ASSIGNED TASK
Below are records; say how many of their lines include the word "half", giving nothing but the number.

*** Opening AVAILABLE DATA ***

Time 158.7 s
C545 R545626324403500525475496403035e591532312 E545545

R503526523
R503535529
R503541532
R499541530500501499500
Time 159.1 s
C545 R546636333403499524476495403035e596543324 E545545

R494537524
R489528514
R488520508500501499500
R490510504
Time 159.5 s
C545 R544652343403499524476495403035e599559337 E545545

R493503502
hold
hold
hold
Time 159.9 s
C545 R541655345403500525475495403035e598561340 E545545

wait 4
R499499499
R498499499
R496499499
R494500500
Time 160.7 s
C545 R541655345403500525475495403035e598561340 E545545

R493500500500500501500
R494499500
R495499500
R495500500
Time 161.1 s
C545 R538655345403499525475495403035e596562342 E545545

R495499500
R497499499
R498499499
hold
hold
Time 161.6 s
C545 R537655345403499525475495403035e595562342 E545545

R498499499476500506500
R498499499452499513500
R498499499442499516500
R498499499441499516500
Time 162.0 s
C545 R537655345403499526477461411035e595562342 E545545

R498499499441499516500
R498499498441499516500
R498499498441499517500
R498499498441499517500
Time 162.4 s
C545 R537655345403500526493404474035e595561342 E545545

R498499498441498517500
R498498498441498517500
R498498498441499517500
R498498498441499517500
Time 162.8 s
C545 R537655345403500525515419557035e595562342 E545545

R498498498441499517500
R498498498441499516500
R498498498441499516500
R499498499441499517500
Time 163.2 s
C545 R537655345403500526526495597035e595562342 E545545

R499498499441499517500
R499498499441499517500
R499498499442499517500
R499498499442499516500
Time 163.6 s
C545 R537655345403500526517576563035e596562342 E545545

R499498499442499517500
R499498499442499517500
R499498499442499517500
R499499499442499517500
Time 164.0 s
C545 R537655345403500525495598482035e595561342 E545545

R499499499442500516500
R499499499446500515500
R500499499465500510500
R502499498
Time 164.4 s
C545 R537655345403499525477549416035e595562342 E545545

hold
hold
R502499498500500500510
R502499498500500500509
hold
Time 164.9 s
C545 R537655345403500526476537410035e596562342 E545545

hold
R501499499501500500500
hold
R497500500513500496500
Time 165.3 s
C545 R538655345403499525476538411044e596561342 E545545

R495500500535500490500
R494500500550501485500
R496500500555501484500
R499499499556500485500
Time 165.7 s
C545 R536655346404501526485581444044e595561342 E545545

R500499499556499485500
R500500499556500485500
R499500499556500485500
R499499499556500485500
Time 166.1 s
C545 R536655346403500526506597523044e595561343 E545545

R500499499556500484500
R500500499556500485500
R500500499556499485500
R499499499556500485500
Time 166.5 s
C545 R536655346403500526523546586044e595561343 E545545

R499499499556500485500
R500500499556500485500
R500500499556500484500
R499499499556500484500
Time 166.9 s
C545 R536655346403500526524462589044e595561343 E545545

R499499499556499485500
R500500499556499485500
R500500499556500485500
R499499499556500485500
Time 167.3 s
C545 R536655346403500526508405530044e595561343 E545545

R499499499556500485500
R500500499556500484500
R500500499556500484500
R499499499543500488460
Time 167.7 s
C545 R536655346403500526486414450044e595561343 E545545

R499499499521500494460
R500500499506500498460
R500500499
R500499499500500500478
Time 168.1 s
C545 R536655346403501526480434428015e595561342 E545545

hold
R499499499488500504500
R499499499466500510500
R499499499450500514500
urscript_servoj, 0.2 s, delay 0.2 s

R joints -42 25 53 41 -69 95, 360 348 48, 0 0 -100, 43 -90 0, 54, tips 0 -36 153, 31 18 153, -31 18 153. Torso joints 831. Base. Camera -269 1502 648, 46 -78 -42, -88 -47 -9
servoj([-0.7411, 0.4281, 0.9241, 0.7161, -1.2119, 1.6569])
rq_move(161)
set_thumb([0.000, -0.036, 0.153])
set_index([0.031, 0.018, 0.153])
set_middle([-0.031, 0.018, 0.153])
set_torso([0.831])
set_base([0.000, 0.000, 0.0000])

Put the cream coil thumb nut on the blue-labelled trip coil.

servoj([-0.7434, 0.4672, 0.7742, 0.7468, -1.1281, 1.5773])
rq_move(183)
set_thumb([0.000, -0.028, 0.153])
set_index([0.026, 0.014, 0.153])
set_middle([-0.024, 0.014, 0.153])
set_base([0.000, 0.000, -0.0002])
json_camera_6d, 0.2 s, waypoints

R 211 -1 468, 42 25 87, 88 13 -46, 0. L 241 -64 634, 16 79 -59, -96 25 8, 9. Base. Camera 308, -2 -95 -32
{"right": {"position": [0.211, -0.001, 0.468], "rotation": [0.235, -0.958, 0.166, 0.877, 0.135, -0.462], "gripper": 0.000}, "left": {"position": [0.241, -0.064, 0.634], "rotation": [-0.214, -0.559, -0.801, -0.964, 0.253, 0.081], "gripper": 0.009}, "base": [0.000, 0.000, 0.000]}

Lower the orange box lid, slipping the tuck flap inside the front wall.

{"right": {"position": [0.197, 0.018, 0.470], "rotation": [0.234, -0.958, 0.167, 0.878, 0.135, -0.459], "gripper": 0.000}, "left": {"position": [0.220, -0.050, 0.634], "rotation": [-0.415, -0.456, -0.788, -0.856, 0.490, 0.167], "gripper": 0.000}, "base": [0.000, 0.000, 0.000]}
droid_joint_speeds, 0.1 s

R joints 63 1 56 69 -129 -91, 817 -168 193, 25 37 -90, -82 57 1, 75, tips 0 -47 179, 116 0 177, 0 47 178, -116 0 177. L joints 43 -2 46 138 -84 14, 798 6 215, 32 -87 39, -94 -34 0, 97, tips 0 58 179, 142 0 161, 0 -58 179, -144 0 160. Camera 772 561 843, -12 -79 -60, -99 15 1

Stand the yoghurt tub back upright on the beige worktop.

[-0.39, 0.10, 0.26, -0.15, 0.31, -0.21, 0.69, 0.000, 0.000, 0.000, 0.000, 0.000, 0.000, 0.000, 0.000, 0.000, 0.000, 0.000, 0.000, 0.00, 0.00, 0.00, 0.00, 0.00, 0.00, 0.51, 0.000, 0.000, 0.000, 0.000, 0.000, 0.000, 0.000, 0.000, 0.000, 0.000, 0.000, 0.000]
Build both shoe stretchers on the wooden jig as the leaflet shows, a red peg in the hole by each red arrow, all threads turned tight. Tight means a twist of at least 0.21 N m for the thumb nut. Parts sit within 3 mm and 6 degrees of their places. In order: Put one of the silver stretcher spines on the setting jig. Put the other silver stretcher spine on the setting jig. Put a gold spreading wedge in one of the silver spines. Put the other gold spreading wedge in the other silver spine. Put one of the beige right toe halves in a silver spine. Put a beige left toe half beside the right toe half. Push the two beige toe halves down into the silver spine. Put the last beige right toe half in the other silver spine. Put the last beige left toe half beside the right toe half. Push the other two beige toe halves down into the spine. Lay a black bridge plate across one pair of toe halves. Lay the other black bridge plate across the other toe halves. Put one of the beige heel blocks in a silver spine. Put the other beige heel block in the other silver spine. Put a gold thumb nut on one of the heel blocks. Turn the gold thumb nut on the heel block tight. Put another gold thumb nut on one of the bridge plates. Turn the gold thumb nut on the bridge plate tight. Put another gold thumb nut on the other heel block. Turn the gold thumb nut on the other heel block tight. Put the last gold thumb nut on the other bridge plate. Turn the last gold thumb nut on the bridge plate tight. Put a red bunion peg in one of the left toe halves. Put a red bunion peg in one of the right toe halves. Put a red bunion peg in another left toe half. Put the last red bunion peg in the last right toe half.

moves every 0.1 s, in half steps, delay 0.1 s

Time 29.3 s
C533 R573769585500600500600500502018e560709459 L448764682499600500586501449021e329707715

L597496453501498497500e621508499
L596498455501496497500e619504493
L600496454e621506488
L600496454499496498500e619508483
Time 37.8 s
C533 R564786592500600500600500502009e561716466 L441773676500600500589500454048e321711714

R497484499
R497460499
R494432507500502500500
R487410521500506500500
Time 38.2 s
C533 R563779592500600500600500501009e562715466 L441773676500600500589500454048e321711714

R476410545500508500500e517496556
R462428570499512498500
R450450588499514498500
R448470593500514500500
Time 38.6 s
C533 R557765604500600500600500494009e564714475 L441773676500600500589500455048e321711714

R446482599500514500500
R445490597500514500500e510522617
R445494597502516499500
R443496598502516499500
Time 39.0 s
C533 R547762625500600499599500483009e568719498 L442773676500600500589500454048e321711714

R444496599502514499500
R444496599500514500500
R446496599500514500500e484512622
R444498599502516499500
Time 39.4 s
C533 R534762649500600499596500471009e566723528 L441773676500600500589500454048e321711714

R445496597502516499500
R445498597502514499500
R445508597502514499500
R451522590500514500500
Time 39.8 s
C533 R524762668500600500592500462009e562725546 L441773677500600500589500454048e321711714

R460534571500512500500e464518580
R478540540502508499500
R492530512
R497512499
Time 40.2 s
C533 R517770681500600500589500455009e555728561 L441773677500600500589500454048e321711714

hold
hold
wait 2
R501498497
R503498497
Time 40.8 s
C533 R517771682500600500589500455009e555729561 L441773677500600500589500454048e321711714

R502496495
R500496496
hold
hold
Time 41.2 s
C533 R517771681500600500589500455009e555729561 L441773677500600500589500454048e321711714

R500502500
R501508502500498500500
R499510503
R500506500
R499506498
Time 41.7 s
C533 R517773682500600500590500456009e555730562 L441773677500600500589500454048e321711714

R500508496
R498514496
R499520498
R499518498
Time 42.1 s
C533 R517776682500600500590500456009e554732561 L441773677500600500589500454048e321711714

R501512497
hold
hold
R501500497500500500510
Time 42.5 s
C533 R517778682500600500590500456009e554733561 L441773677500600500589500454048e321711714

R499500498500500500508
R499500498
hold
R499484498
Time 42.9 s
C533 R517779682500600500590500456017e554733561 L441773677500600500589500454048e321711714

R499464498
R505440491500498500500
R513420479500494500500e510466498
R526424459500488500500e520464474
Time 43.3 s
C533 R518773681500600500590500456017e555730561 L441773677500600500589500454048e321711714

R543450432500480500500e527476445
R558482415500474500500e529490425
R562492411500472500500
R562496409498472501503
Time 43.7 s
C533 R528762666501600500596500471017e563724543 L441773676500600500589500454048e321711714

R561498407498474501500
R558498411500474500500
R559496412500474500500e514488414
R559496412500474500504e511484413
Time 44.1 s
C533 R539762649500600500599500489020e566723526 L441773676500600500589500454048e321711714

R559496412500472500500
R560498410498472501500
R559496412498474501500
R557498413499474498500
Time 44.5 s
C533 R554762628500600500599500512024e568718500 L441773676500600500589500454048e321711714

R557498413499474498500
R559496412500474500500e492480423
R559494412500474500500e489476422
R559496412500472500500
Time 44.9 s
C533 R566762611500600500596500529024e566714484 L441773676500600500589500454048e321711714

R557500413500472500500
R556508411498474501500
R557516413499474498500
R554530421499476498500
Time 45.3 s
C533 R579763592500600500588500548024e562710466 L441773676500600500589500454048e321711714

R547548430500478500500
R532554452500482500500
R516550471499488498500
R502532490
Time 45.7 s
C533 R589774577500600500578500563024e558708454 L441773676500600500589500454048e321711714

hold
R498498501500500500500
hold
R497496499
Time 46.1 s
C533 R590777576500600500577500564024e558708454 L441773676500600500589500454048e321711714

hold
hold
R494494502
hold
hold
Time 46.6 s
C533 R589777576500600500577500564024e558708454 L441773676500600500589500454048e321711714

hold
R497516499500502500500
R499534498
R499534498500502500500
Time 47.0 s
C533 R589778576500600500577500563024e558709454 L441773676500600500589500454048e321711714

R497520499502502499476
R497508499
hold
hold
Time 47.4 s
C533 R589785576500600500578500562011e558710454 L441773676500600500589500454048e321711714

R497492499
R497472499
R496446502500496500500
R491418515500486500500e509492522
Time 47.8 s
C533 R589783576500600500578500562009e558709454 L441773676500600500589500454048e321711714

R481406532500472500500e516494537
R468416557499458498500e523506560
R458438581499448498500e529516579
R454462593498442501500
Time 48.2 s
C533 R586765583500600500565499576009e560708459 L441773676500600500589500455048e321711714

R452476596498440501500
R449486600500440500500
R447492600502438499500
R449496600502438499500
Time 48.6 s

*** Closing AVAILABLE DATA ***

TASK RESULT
2